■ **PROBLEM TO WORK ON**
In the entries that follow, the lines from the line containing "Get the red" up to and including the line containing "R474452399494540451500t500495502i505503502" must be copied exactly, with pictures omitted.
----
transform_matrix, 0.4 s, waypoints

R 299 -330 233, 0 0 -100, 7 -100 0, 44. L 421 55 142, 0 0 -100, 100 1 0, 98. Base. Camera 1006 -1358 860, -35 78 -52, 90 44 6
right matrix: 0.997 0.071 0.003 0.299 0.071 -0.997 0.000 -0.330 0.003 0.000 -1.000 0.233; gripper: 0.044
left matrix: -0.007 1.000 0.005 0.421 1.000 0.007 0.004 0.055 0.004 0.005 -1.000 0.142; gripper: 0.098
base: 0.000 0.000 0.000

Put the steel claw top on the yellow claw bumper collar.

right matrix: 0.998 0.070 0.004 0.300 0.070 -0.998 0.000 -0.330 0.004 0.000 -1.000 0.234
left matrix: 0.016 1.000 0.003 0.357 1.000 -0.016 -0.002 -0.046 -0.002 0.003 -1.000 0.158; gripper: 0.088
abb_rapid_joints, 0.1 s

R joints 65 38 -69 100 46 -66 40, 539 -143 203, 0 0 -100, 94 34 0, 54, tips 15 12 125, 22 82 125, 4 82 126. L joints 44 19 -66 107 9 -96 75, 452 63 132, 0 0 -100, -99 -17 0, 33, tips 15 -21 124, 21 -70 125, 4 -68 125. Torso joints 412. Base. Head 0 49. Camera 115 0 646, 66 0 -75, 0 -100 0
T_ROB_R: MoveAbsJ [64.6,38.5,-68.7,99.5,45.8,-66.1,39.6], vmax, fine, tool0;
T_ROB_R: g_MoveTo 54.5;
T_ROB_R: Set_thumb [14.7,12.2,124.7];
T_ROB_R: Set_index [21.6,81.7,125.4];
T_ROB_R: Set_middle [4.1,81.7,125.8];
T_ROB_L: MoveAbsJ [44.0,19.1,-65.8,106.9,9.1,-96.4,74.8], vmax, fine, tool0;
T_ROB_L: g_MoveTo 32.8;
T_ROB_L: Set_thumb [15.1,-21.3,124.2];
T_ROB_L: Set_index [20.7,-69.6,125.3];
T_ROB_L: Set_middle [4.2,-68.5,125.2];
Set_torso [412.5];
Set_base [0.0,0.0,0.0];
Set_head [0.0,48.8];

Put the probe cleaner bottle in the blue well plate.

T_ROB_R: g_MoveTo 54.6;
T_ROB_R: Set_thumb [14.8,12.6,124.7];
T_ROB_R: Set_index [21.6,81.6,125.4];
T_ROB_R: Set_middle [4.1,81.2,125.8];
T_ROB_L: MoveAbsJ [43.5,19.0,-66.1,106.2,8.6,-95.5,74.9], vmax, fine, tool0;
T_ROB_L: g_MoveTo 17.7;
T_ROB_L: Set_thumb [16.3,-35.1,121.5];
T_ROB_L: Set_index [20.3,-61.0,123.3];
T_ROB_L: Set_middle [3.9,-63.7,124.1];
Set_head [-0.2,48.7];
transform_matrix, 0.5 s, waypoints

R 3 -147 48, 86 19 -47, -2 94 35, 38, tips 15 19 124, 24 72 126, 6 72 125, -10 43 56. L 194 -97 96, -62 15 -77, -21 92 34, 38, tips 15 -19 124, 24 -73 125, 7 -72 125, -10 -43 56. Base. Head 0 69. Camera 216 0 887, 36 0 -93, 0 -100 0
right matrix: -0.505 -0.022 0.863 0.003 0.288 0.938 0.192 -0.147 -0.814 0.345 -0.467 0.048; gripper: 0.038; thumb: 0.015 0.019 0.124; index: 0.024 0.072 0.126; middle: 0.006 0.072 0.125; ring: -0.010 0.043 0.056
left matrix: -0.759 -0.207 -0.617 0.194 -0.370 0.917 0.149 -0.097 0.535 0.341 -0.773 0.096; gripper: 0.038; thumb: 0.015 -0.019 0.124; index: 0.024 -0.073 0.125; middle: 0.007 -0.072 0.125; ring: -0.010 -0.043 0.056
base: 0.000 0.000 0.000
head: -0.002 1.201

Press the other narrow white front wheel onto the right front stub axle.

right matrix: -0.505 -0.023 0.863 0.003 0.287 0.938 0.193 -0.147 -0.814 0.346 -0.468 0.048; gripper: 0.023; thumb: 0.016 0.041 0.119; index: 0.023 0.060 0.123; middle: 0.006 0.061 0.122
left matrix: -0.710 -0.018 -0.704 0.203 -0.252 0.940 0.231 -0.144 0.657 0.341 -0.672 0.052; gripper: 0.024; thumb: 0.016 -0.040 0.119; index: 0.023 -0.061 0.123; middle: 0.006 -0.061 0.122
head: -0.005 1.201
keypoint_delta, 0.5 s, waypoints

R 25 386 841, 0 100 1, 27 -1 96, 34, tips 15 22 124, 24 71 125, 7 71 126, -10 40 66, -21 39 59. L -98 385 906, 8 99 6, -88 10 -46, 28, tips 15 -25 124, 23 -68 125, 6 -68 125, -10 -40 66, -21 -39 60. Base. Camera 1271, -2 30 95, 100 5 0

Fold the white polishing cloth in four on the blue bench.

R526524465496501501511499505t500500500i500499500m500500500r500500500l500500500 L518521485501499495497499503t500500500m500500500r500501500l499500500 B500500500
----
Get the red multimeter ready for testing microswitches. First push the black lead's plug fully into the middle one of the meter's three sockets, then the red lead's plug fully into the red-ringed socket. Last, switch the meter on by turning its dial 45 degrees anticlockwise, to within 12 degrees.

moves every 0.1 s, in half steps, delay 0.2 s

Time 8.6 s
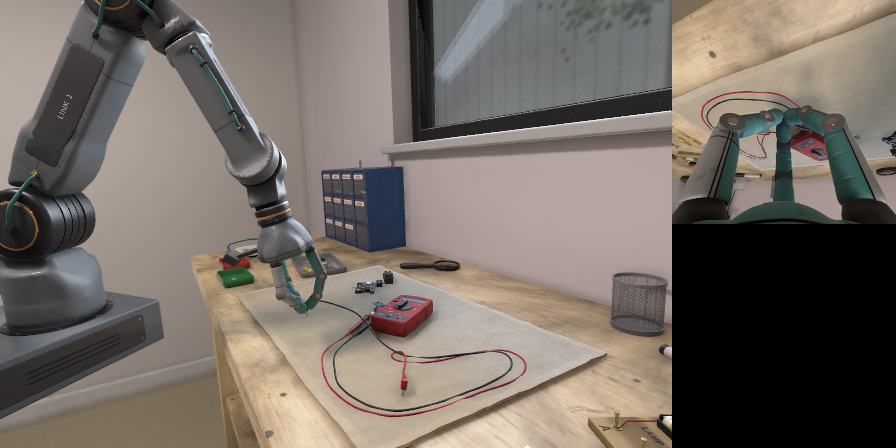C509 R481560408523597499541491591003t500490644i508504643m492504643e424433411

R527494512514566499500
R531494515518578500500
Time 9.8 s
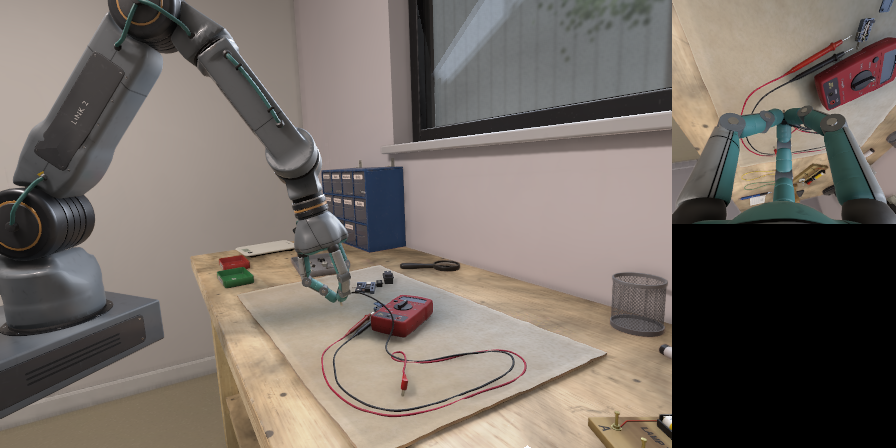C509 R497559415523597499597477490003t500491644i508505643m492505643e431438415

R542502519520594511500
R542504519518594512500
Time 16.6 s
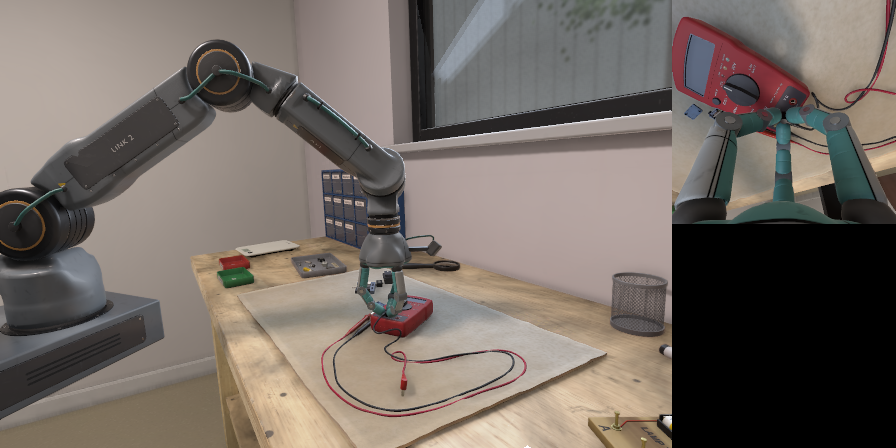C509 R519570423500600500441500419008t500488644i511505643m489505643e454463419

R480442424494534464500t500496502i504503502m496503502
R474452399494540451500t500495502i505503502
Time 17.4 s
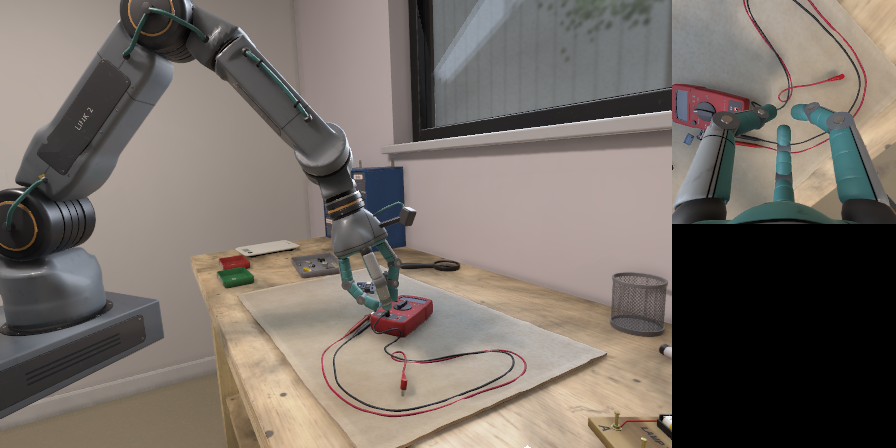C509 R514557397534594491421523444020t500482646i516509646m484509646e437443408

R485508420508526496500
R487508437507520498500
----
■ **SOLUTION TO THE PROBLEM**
Get the red multimeter ready for testing microswitches. First push the black lead's plug fully into the middle one of the meter's three sockets, then the red lead's plug fully into the red-ringed socket. Last, switch the meter on by turning its dial 45 degrees anticlockwise, to within 12 degrees.

moves every 0.1 s, in half steps, delay 0.2 s

Time 8.6 s
C509 R481560408523597499541491591003t500490644i508504643m492504643e424433411

R527494512514566499500
R531494515518578500500
Time 9.8 s
C509 R497559415523597499597477490003t500491644i508505643m492505643e431438415

R542502519520594511500
R542504519518594512500
Time 16.6 s
C509 R519570423500600500441500419008t500488644i511505643m489505643e454463419

R480442424494534464500t500496502i504503502m496503502
R474452399494540451500t500495502i505503502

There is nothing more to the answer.